Hoffman thinks this, in part, because he sees physics as already going in this direction. He’s heard that “spacetime is doomed”, he’s heard that quantum mechanics is contextual and has no local realism, he’s heard that quantum gravity researchers think the world might be a hologram and space-time has a finite number of bits. This all “rhymes” enough with his proposal that he’s confident physics has his back.

Hoffman is trained in psychology. He seems to know his philosophy, at least enough to engage with the literature there. But he is absolutely not a physicist, and it shows. Time and again it seems like he relies on “pop physics” accounts that superficially match his ideas without really understanding what the physicists are actually talking about.

He keeps up best when it comes to interpretations of quantum mechanics, a field where concepts from philosophy play a meaningful role.
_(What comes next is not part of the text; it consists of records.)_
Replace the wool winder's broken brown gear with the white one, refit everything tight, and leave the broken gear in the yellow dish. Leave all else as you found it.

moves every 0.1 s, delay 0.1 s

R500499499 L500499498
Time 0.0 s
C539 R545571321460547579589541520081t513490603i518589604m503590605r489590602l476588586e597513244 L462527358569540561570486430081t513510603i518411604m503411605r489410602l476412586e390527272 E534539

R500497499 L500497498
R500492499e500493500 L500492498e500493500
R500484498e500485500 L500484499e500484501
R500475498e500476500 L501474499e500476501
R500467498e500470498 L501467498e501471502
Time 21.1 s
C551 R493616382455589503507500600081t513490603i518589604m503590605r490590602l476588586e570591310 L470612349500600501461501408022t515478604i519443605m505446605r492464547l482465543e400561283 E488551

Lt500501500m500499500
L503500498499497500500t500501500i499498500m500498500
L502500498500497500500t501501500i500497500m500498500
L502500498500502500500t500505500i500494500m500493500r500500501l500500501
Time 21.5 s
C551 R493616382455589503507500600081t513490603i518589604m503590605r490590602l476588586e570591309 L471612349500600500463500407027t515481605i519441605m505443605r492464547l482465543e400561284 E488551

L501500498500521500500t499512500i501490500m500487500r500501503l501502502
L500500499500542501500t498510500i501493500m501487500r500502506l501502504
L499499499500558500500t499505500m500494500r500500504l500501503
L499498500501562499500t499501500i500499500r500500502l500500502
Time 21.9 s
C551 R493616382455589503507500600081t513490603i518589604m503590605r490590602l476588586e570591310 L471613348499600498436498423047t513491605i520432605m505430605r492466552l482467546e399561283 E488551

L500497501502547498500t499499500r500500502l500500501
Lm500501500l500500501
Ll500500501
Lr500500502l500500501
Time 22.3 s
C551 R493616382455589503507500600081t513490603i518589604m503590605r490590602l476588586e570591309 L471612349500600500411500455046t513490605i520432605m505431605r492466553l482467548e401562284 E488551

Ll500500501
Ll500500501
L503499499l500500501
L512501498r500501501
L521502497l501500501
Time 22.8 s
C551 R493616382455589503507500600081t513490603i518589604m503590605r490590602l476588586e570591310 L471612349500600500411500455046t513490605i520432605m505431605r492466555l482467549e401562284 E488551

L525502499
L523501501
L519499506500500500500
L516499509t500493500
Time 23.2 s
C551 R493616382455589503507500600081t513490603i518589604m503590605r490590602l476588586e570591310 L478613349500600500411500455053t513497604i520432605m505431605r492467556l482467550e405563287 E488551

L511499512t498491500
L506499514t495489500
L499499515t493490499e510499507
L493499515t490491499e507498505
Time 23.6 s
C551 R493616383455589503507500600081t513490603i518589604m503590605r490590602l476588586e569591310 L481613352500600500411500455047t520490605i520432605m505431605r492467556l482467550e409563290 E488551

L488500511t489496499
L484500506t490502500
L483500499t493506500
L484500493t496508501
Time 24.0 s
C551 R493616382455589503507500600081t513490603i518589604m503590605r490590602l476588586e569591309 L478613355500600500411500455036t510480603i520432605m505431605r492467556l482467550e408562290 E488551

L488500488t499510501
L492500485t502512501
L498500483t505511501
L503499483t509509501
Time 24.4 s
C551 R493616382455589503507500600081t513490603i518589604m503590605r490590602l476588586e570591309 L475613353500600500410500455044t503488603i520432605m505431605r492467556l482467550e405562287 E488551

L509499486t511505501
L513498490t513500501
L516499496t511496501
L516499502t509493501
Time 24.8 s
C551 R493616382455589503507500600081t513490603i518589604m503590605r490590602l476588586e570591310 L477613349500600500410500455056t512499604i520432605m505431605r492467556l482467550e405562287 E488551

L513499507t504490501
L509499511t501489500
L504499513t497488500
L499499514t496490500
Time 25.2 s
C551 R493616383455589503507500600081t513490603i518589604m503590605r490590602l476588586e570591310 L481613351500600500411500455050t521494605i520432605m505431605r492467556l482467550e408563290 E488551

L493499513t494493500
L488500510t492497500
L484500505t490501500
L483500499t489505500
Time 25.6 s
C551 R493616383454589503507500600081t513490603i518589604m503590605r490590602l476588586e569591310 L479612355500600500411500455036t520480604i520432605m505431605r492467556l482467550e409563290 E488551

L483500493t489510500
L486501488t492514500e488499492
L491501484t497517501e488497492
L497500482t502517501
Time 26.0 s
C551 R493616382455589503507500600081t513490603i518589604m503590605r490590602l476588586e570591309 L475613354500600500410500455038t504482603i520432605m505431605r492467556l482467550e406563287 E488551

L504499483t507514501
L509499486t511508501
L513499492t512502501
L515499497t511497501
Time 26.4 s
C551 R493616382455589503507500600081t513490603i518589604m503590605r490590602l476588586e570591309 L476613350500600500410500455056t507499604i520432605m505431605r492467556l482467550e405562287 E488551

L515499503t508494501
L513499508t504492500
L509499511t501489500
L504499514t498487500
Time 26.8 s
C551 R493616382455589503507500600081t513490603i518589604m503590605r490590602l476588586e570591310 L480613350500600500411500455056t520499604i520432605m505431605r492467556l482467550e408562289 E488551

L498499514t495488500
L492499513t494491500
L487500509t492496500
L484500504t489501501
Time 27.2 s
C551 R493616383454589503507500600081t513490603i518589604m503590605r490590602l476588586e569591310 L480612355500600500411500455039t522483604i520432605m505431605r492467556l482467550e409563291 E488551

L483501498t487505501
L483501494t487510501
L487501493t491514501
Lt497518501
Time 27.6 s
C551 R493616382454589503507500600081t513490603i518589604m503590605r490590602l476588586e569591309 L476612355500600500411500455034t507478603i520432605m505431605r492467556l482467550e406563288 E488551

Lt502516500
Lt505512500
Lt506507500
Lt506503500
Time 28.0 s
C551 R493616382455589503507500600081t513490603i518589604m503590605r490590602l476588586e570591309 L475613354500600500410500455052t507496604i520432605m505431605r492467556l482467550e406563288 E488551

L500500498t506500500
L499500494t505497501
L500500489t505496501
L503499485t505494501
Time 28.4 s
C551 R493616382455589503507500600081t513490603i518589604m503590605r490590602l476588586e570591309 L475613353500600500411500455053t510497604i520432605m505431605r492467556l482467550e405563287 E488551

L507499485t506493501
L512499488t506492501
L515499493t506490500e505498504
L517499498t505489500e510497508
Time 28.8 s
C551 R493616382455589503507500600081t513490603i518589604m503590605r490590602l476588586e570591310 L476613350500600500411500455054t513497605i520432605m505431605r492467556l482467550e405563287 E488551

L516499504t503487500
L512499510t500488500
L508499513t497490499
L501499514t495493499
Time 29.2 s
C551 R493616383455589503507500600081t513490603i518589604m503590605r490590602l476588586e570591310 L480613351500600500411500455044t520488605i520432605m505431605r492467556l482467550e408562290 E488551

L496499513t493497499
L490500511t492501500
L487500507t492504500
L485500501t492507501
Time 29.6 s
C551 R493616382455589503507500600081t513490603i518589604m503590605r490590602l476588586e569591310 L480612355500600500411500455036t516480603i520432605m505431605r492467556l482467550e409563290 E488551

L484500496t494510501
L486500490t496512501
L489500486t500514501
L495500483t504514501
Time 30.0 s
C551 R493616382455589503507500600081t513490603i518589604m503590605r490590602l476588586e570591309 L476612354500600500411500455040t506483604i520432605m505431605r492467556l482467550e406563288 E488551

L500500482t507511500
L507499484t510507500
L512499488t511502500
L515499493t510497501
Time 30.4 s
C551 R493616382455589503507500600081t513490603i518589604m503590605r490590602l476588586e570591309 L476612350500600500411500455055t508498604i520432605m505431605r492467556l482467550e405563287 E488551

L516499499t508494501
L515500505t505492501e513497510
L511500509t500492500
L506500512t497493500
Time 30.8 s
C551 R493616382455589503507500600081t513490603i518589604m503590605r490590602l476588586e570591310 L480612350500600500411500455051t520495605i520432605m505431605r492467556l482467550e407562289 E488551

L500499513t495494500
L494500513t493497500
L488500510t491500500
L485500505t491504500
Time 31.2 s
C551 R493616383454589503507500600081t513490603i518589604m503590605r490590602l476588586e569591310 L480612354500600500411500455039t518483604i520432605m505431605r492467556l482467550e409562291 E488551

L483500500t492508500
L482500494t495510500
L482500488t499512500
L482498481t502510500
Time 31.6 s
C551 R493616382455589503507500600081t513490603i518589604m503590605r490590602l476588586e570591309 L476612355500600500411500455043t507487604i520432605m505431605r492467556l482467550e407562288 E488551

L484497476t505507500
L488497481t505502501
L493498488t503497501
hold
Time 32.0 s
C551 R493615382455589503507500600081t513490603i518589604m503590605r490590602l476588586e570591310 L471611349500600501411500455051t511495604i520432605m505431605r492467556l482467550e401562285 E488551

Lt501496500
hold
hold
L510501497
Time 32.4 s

He covers the reasons why quantum mechanics keeps philosophers up at night: Bell’s Theorem, which shows that a theory that matches the predictions of quantum mechanics cannot both be “realist”, with measurements uncovering pre-existing facts about the world, and “local”, with things only influencing each other at less than the speed of light, the broader notion of contextuality, where measured results are dependent on which other measurements are made, and the various experiments showing that both of these properties hold in the real world.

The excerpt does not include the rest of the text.